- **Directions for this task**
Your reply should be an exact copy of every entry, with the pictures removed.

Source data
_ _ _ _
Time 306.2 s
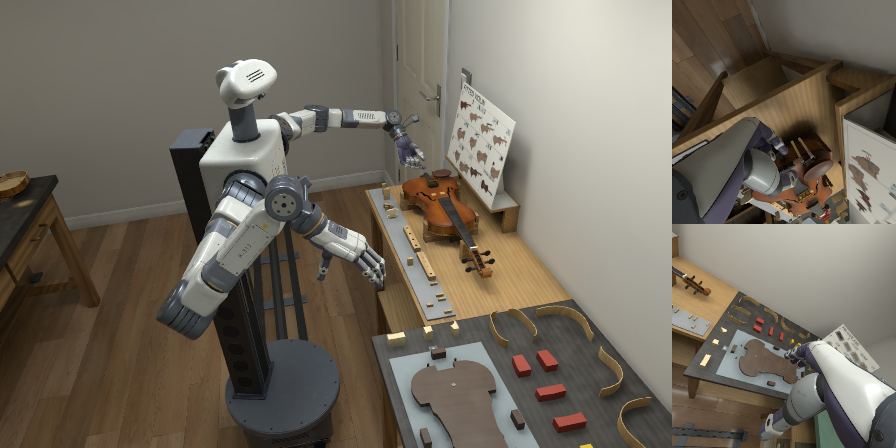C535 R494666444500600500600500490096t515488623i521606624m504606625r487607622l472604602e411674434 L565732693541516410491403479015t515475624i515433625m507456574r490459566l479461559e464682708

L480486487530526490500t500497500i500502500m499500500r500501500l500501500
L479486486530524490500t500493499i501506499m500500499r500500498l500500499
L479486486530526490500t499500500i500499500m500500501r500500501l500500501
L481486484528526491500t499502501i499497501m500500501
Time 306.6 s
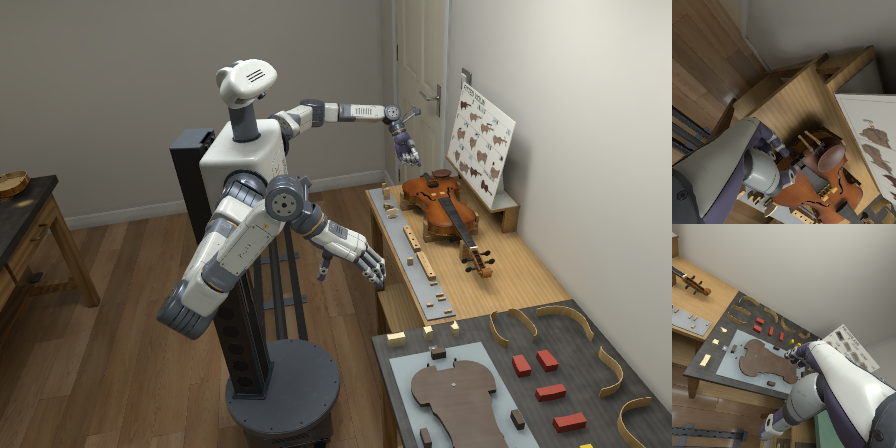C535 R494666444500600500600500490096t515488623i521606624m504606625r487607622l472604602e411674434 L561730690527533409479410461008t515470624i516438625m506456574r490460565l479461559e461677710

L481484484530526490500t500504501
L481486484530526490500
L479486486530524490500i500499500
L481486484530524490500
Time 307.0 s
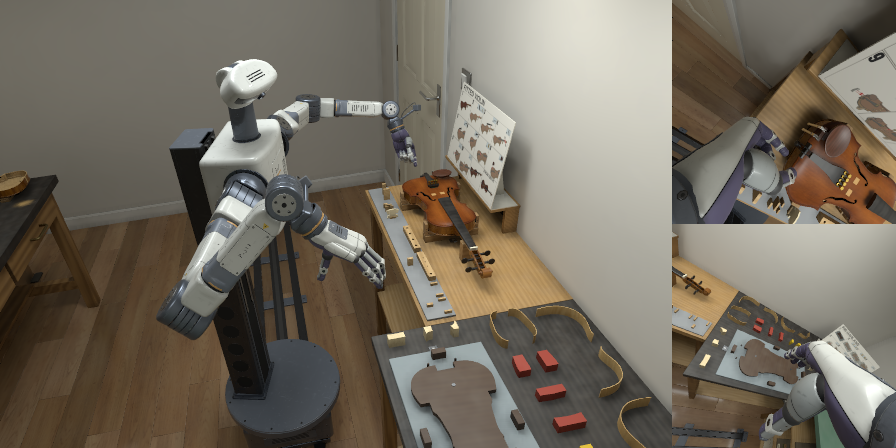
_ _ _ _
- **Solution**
Time 306.2 s
C535 R494666444500600500600500490096t515488623i521606624m504606625r487607622l472604602e411674434 L565732693541516410491403479015t515475624i515433625m507456574r490459566l479461559e464682708

L480486487530526490500t500497500i500502500m499500500r500501500l500501500
L479486486530524490500t500493499i501506499m500500499r500500498l500500499
L479486486530526490500t499500500i500499500m500500501r500500501l500500501
L481486484528526491500t499502501i499497501m500500501
Time 306.6 s
C535 R494666444500600500600500490096t515488623i521606624m504606625r487607622l472604602e411674434 L561730690527533409479410461008t515470624i516438625m506456574r490460565l479461559e461677710

L481484484530526490500t500504501
L481486484530526490500
L479486486530524490500i500499500
L481486484530524490500
Time 307.0 s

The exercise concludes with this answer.